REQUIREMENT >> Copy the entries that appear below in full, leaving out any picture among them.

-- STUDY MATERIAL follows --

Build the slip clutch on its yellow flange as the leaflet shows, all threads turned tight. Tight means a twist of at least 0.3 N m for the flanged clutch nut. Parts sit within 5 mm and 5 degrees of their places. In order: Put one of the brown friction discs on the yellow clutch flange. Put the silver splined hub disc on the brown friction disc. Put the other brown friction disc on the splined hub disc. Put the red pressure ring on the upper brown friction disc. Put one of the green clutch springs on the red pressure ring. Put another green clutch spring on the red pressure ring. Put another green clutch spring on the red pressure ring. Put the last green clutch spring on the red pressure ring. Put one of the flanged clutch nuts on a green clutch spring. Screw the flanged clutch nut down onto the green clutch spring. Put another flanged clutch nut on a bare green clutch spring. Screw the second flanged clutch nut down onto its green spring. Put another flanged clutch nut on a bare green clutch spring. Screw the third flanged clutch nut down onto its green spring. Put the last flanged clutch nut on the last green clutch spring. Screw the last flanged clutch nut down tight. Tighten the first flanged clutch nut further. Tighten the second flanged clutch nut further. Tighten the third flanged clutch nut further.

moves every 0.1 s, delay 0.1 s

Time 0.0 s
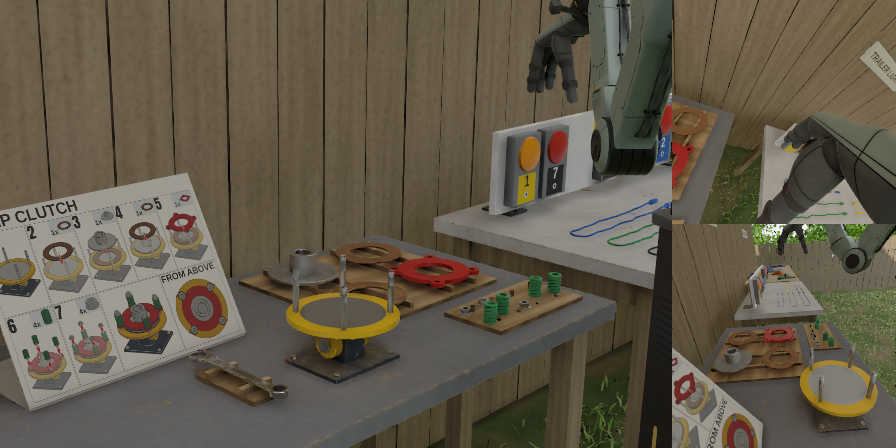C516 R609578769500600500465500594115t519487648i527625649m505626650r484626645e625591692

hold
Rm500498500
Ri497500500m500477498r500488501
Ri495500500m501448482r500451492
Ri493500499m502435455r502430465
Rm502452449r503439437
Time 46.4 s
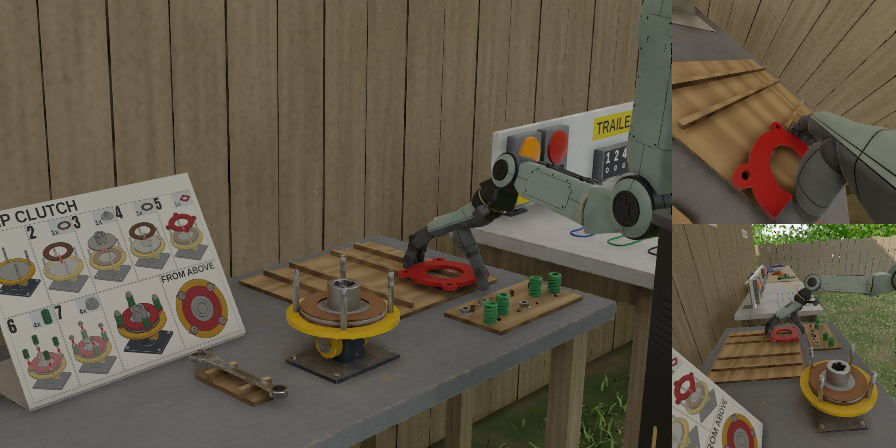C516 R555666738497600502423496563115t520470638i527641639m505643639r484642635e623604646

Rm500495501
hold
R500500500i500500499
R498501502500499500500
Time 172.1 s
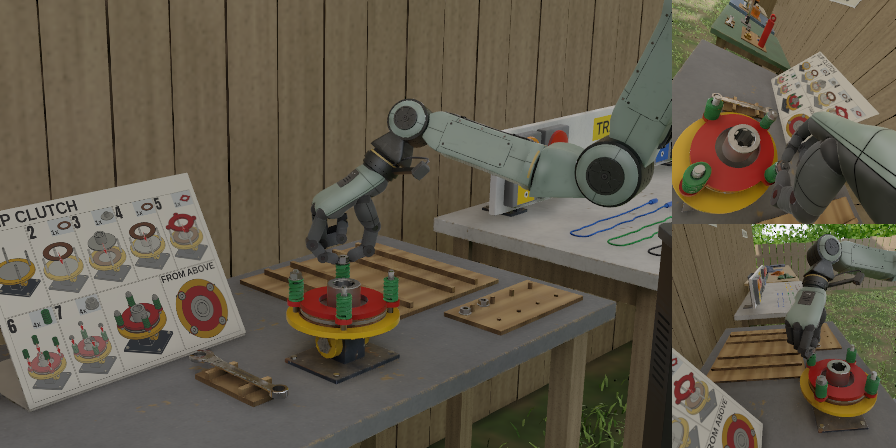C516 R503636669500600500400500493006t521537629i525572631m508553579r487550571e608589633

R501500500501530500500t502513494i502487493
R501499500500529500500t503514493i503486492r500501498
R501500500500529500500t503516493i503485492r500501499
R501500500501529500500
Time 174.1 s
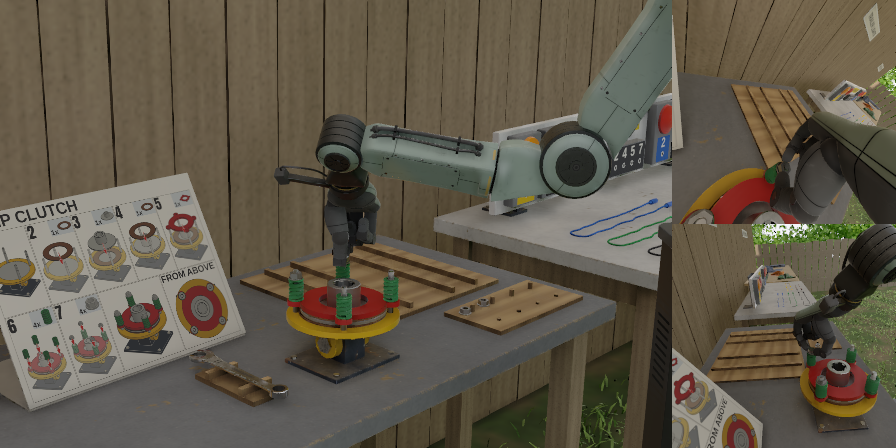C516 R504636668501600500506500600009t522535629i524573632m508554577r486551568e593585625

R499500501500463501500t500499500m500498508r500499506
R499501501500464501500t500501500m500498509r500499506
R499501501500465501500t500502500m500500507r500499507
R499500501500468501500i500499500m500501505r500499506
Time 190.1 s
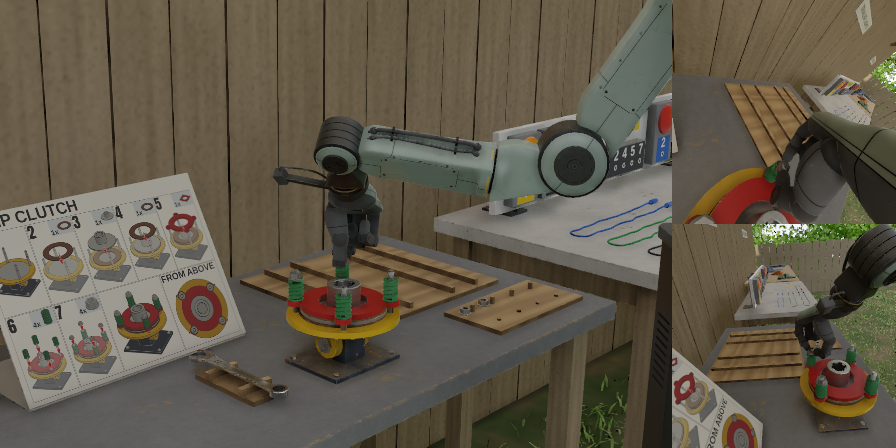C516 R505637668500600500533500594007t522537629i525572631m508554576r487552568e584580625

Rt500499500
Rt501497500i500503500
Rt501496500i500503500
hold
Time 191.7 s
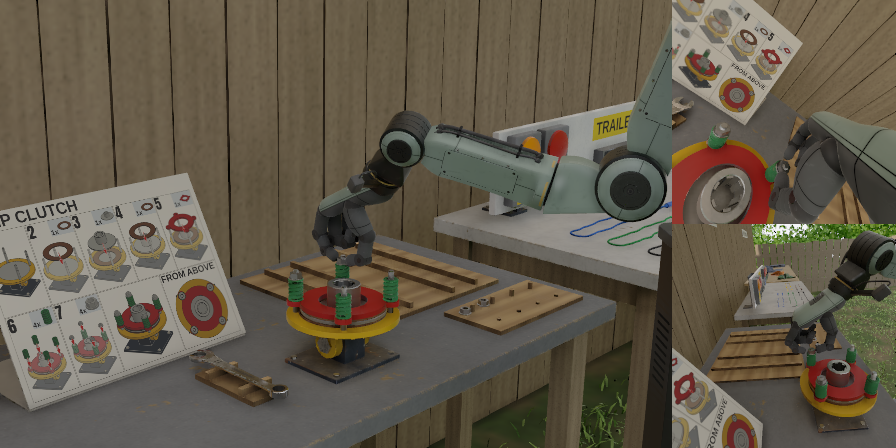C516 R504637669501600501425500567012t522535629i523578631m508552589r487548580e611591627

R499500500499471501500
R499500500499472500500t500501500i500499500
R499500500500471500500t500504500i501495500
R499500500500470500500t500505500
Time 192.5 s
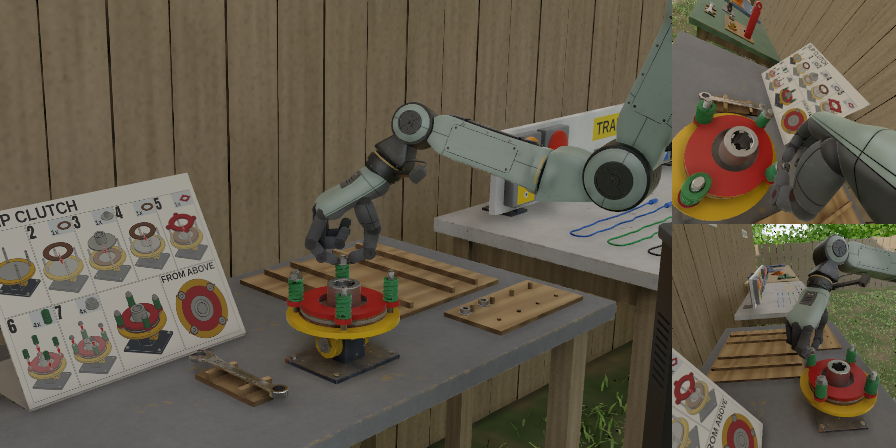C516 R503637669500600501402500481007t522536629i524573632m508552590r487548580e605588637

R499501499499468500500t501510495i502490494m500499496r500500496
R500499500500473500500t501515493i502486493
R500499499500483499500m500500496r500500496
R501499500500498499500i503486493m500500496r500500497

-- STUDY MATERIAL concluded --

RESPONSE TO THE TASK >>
Build the slip clutch on its yellow flange as the leaflet shows, all threads turned tight. Tight means a twist of at least 0.3 N m for the flanged clutch nut. Parts sit within 5 mm and 5 degrees of their places. In order: Put one of the brown friction discs on the yellow clutch flange. Put the silver splined hub disc on the brown friction disc. Put the other brown friction disc on the splined hub disc. Put the red pressure ring on the upper brown friction disc. Put one of the green clutch springs on the red pressure ring. Put another green clutch spring on the red pressure ring. Put another green clutch spring on the red pressure ring. Put the last green clutch spring on the red pressure ring. Put one of the flanged clutch nuts on a green clutch spring. Screw the flanged clutch nut down onto the green clutch spring. Put another flanged clutch nut on a bare green clutch spring. Screw the second flanged clutch nut down onto its green spring. Put another flanged clutch nut on a bare green clutch spring. Screw the third flanged clutch nut down onto its green spring. Put the last flanged clutch nut on the last green clutch spring. Screw the last flanged clutch nut down tight. Tighten the first flanged clutch nut further. Tighten the second flanged clutch nut further. Tighten the third flanged clutch nut further.

moves every 0.1 s, delay 0.1 s

Time 0.0 s
C516 R609578769500600500465500594115t519487648i527625649m505626650r484626645e625591692

hold
Rm500498500
Ri497500500m500477498r500488501
Ri495500500m501448482r500451492
Ri493500499m502435455r502430465
Rm502452449r503439437
Time 46.4 s
C516 R555666738497600502423496563115t520470638i527641639m505643639r484642635e623604646

Rm500495501
hold
R500500500i500500499
R498501502500499500500
Time 172.1 s
C516 R503636669500600500400500493006t521537629i525572631m508553579r487550571e608589633

R501500500501530500500t502513494i502487493
R501499500500529500500t503514493i503486492r500501498
R501500500500529500500t503516493i503485492r500501499
R501500500501529500500
Time 174.1 s
C516 R504636668501600500506500600009t522535629i524573632m508554577r486551568e593585625

R499500501500463501500t500499500m500498508r500499506
R499501501500464501500t500501500m500498509r500499506
R499501501500465501500t500502500m500500507r500499507
R499500501500468501500i500499500m500501505r500499506
Time 190.1 s
C516 R505637668500600500533500594007t522537629i525572631m508554576r487552568e584580625

Rt500499500
Rt501497500i500503500
Rt501496500i500503500
hold
Time 191.7 s
C516 R504637669501600501425500567012t522535629i523578631m508552589r487548580e611591627

R499500500499471501500
R499500500499472500500t500501500i500499500
R499500500500471500500t500504500i501495500
R499500500500470500500t500505500
Time 192.5 s
C516 R503637669500600501402500481007t522536629i524573632m508552590r487548580e605588637

R499501499499468500500t501510495i502490494m500499496r500500496
R500499500500473500500t501515493i502486493
R500499499500483499500m500500496r500500496
R501499500500498499500i503486493m500500496r500500497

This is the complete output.